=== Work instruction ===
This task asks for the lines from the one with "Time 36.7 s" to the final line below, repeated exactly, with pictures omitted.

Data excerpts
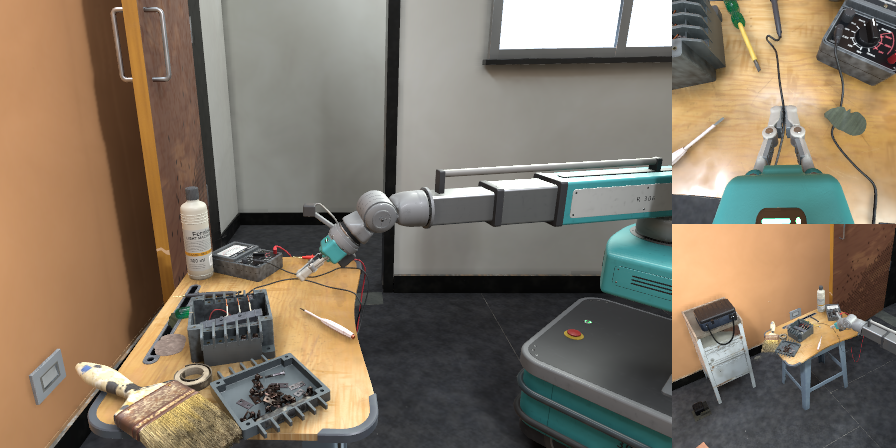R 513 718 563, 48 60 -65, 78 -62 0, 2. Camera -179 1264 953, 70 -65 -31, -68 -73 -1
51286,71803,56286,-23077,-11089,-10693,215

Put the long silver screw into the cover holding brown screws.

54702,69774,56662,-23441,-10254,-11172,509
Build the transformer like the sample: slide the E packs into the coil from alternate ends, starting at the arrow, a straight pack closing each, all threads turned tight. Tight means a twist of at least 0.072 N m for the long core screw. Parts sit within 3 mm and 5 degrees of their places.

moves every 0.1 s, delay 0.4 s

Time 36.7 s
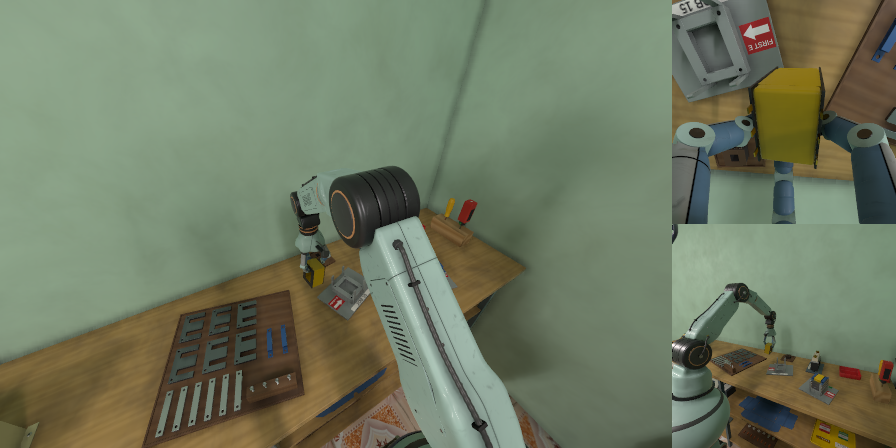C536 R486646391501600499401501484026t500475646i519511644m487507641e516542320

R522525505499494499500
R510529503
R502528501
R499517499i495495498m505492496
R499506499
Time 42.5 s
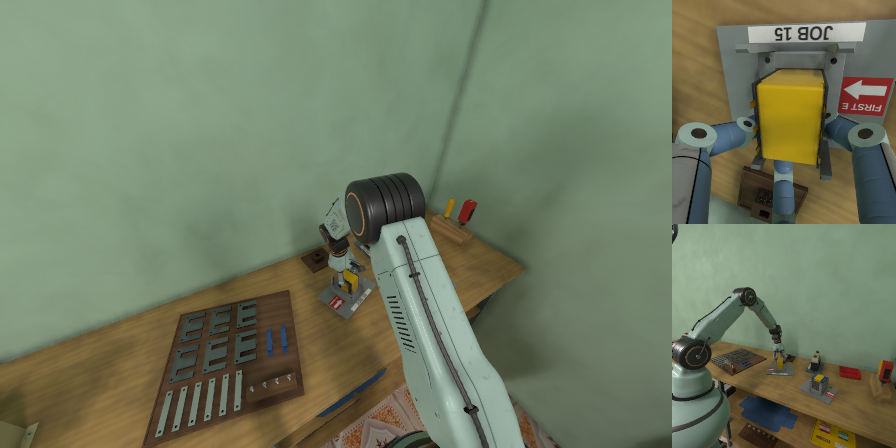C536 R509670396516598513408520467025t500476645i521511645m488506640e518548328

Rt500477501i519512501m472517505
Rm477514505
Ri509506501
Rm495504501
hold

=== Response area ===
Time 36.7 s
C536 R486646391501600499401501484026t500475646i519511644m487507641e516542320

R522525505499494499500
R510529503
R502528501
R499517499i495495498m505492496
R499506499
Time 42.5 s
C536 R509670396516598513408520467025t500476645i521511645m488506640e518548328

Rt500477501i519512501m472517505
Rm477514505
Ri509506501
Rm495504501
hold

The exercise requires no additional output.